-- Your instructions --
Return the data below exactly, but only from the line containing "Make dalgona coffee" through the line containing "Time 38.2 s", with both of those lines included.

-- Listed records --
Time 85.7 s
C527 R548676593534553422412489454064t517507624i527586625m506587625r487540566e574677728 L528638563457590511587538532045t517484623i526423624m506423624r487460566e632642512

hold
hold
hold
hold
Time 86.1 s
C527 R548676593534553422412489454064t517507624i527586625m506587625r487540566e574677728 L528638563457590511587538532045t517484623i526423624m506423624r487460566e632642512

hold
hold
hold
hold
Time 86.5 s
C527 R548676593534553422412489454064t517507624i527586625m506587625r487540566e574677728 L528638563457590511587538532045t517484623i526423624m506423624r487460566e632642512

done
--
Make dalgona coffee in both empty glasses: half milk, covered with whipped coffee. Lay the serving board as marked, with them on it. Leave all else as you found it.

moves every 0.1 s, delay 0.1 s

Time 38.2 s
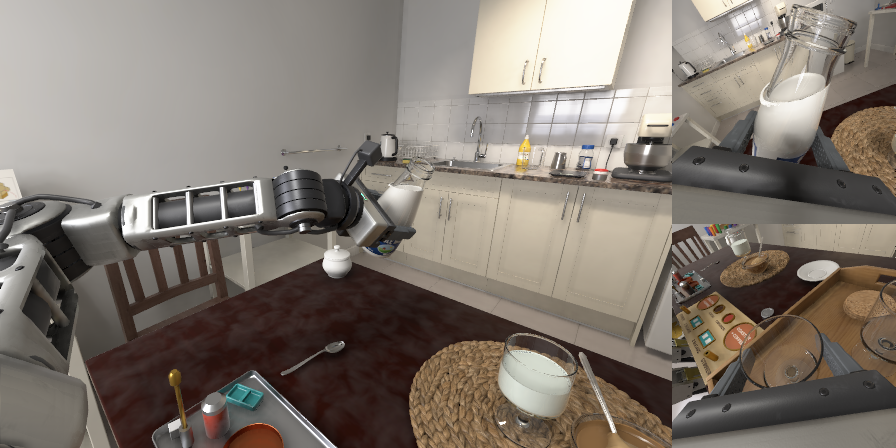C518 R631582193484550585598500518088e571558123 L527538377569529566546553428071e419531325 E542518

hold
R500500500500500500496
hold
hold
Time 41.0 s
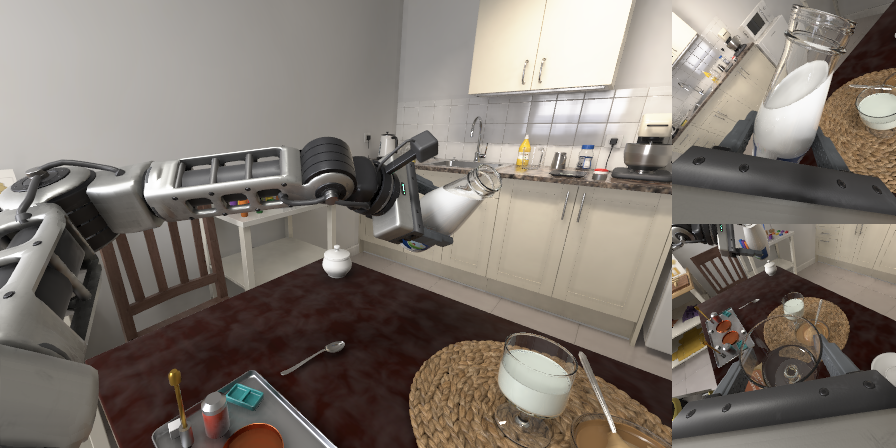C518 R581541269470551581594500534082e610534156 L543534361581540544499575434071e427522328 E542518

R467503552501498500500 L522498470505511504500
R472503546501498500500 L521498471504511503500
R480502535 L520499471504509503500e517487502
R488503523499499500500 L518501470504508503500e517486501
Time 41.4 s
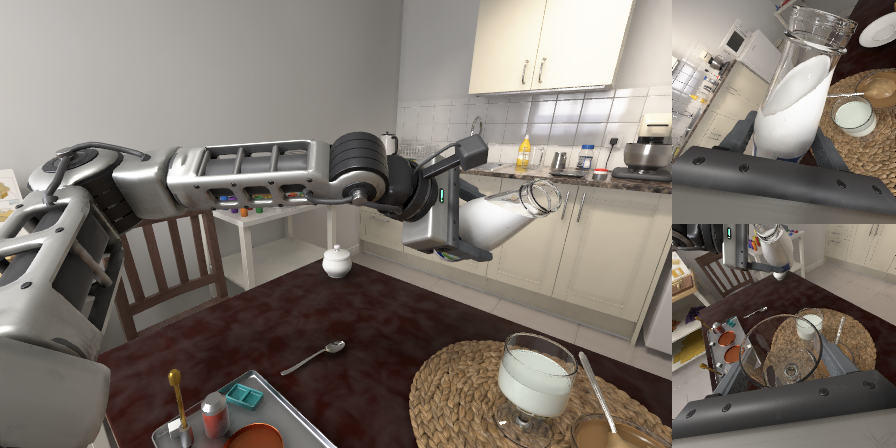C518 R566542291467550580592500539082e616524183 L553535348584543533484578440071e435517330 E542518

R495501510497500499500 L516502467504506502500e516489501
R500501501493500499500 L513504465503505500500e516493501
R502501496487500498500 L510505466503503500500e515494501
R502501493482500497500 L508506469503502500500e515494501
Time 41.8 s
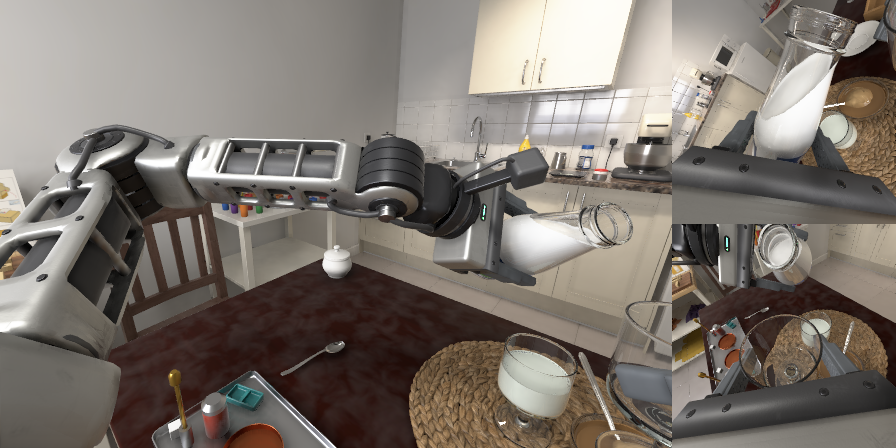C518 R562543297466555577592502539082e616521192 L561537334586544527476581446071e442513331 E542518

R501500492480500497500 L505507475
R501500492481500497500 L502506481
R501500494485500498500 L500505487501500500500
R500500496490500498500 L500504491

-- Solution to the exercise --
Make dalgona coffee in both empty glasses: half milk, covered with whipped coffee. Lay the serving board as marked, with them on it. Leave all else as you found it.

moves every 0.1 s, delay 0.1 s

Time 38.2 s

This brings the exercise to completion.